Biotech accused deposed CEO of doctoring resume, stock scheme

When Chris Stern was unceremoniously shown the door at Oxygen Biotherapeutics last month, the biotech icily declined comment, other than noting that Stern was being dismissed for cause. Now in a new security filing, the developer has spelled out charges that the CEO had fraudulently doctored up an impressive resume while scheming to use his position at the company for personal gain.

When Chris Stern arrived at the Morrisville, NC-based Oxygen Biotherapeutics ($OXBT), his resume boasted an impressive PhD from Trinity University as well as a teaching post at St. Gallen Business School. But when the biotech's audit committee started checking the facts, the doctorate turned out to be from the unaccredited Trinity College. And the teaching post was at St. Galler, not Switzerland's Gallen. Another revelation: The committee claims that Stern lined his own pockets, leveraging his position three years ago to get a service provider to give him warrants to purchase shares in Oxygen. Oxygen struck a consulting pact with the service provider "for the purpose of disguising payments to Fiona for commissions on the sale of our securities to U.S. persons," according to a report in MedCityNews.
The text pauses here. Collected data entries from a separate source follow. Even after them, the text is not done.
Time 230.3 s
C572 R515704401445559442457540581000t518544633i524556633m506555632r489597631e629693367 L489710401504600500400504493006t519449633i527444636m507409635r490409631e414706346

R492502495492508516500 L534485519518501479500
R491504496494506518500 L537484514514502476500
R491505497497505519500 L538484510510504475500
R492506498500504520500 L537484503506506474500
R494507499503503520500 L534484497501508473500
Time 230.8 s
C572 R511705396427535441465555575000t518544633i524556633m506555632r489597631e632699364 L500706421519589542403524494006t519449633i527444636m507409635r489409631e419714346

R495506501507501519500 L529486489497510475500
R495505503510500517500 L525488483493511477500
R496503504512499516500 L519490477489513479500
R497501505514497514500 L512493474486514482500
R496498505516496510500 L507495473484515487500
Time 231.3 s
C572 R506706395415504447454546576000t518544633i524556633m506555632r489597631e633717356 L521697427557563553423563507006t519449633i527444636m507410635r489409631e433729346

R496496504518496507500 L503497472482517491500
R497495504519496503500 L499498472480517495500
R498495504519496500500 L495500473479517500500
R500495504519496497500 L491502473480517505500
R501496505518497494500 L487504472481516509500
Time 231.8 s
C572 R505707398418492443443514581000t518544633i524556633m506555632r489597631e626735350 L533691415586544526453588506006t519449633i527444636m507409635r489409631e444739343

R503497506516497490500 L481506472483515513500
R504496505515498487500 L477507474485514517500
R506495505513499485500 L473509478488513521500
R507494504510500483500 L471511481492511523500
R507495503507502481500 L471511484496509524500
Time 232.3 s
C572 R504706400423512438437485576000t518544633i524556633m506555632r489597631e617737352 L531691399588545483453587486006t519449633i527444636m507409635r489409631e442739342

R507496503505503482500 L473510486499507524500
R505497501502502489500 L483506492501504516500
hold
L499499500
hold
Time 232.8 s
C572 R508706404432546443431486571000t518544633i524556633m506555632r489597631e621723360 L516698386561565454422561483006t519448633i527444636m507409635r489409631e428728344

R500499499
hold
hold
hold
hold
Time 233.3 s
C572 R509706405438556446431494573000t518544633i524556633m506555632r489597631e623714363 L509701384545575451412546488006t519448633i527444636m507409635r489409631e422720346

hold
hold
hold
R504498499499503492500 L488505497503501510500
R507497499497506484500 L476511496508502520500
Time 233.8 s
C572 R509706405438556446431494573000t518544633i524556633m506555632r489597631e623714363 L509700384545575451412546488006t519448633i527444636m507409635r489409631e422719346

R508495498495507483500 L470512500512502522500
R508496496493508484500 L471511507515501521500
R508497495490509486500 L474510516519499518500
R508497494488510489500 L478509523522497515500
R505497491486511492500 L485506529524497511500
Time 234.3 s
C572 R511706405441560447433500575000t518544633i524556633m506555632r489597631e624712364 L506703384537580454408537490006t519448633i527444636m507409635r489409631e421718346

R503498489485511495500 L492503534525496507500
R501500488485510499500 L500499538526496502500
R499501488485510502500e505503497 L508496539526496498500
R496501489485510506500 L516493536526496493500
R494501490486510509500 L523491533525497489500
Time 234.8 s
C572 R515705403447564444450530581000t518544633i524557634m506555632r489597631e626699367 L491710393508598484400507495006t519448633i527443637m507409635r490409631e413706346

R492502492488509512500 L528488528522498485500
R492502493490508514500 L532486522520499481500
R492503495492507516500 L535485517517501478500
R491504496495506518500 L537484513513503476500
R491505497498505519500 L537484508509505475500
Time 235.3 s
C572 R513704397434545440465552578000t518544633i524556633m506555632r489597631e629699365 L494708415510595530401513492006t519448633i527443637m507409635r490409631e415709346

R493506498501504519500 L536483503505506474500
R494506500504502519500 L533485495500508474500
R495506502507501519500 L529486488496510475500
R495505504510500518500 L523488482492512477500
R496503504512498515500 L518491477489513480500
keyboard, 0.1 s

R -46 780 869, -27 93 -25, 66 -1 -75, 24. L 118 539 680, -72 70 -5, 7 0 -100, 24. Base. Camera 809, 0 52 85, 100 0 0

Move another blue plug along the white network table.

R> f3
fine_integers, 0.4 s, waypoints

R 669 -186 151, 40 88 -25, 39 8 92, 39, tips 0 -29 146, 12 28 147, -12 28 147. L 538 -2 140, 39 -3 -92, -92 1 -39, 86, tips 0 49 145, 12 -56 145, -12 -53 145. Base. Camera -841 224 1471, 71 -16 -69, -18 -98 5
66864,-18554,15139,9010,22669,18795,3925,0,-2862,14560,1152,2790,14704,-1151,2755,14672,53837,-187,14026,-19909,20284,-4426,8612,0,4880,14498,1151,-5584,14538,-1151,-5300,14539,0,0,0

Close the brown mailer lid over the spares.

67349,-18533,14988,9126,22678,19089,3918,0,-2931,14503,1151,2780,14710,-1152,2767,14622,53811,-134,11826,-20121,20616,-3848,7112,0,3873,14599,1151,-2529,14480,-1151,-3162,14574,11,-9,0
Stern didn't go quietly, however. The SEC documents also detailed an angry e-mail in which he wrote: "I am very surprised at this. I don't agree and do not accept my termination, and I request this filing be stopped until the attorneys have talked. And then it needs to be changed."

The audit committee, though, chastised Stern for what it called inconsistent and conflicting information during its investigation. Oxygen says that it has since put a new system in place to make sure the CEO snafu doesn't happen again.